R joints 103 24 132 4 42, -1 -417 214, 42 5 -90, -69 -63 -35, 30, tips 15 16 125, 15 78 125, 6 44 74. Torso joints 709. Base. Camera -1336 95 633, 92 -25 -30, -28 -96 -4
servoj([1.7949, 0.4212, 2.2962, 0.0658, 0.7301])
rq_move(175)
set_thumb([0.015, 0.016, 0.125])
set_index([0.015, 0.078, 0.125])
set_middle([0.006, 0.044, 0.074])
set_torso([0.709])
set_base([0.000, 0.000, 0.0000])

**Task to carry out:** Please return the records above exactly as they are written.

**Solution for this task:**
R joints 103 24 132 4 42, -1 -417 214, 42 5 -90, -69 -63 -35, 30, tips 15 16 125, 15 78 125, 6 44 74. Torso joints 709. Base. Camera -1336 95 633, 92 -25 -30, -28 -96 -4
servoj([1.7949, 0.4212, 2.2962, 0.0658, 0.7301])
rq_move(175)
set_thumb([0.015, 0.016, 0.125])
set_index([0.015, 0.078, 0.125])
set_middle([0.006, 0.044, 0.074])
set_torso([0.709])
set_base([0.000, 0.000, 0.0000])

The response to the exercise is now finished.